The regulatory landscape of Arabidopsis thaliana roots at single-cell resolution
Mike Dorrity
Single-cell genomics provides a view of the state of each cell individually, allowing us to account for factors that confound typical bulk genomics experiments. These factors include cell type, cell cycle progression and developmental stage. With single cell measurements, each of these sources of heterogeneity in a typical biological sample can be deconvolved using the right tools to do so. As we profile single cells for molecular phenotypes beyond transcription, there is even greater potential to resolve individual cell states, but this resolution depends on our ability to leverage computational tools that integrate different types of data.

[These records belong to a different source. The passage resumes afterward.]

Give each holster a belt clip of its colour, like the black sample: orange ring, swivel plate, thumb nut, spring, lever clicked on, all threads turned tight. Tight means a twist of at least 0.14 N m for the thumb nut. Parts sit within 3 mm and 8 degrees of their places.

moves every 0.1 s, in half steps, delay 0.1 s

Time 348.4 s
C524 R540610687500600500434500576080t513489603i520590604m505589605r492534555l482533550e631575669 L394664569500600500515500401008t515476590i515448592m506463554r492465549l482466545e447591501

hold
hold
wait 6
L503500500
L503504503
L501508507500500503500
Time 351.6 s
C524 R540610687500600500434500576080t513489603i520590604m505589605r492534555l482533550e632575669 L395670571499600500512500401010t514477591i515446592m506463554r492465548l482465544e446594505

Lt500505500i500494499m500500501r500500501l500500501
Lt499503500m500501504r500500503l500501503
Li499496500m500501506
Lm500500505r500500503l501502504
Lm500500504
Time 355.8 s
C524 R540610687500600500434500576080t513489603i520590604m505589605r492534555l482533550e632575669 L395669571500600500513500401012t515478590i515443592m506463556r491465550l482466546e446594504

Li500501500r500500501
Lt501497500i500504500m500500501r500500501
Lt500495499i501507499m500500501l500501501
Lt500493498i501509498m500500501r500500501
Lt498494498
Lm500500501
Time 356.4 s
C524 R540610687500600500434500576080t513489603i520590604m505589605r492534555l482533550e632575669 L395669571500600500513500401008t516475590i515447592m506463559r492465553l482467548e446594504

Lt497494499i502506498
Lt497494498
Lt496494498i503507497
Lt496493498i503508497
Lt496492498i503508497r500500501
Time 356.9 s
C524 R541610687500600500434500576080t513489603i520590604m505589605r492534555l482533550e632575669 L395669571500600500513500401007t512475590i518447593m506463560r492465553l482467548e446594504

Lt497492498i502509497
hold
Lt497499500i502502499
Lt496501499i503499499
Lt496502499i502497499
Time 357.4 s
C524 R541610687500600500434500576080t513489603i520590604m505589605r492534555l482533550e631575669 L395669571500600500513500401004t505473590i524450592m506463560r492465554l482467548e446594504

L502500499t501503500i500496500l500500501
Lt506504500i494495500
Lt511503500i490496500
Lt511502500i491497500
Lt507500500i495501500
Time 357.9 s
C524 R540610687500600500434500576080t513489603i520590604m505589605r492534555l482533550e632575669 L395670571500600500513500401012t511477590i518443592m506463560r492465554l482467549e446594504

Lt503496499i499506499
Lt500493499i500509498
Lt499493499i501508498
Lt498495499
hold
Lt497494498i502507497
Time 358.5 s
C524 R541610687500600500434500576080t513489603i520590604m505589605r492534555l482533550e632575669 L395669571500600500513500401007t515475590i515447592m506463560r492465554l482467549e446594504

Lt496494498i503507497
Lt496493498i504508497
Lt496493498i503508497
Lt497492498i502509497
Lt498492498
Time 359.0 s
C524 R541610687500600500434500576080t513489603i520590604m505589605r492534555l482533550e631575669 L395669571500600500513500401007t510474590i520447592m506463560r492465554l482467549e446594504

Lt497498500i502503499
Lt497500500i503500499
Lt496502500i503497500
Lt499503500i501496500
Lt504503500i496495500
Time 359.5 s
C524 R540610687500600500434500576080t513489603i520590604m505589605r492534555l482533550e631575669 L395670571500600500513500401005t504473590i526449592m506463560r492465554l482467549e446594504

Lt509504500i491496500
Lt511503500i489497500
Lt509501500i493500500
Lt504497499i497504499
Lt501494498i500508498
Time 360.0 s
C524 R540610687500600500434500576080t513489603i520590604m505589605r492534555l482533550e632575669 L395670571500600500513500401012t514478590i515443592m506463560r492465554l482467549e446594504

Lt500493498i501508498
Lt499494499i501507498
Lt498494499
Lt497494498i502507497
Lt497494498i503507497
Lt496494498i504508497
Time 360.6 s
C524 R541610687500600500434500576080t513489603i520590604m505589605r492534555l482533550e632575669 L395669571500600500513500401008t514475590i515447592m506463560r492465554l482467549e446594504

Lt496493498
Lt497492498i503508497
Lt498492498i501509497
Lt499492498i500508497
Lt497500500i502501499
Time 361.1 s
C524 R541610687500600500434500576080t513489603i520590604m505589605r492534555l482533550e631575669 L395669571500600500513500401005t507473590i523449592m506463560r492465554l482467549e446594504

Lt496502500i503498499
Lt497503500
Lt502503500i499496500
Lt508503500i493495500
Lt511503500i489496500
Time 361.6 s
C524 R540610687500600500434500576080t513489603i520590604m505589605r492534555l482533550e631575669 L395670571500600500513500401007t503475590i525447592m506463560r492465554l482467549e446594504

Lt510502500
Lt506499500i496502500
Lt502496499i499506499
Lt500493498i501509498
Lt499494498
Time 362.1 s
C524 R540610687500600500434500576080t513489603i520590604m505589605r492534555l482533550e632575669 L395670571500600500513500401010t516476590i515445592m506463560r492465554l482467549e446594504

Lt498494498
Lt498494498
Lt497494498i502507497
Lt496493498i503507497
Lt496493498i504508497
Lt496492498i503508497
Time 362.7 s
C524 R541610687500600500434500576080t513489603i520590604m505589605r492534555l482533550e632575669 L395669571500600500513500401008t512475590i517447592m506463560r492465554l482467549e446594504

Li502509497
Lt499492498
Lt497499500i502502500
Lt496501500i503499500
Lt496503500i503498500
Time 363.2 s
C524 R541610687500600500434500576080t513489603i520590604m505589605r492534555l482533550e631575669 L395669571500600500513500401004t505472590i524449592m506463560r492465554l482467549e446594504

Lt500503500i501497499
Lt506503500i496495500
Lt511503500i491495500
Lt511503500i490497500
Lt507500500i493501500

We used profiling of open chromatin by single cell ATAC-seq (scATAC) alongside previously generated transcriptional profiling data from single cell RNA-sequencing (scRNA) to discern cell states of the root of Arabidopsis thaliana, the continuously-developing tissue that is responsible for the acquisition of nutrients and water required for plant growth. These cell states can be visualized in a UMAP dimensionality reduction plot (Figure 1A). The power of scATAC-seq to identify cell type-specific accessible sites can be visualized simply by “pseudobulking” cells of each type and examining average cutcounts per site (Figure 1B).
We combined these scATAC-seq data with previous root scRNA-seq data (Ryu et al. 2019 Plant Physiol 179, 1444) to link cell states in these two data types. Using dataset integration tools (Stuart 2019 Cell 177, 1888), we generated a co-embedding of root cells from both scATAC-seq and scRNA-seq sources (Figure 2A). Using this co-embedding, we were able to predict gene expression levels in cells from our scATAC-seq experiment. With these integrated data, we asked whether we could we link the expression level of transcription factors, the regulatory proteins responsible for switching genes on and off, to the accessible sites that “open” up in root epidermis cells. We found that transcription factors like TTG2, which has an epidermis-specific expression pattern, can be linked to individual accessible regions of the genome, providing a first step toward building stepwise models of gene regulatory programs that are deployed during development (Figure 2B).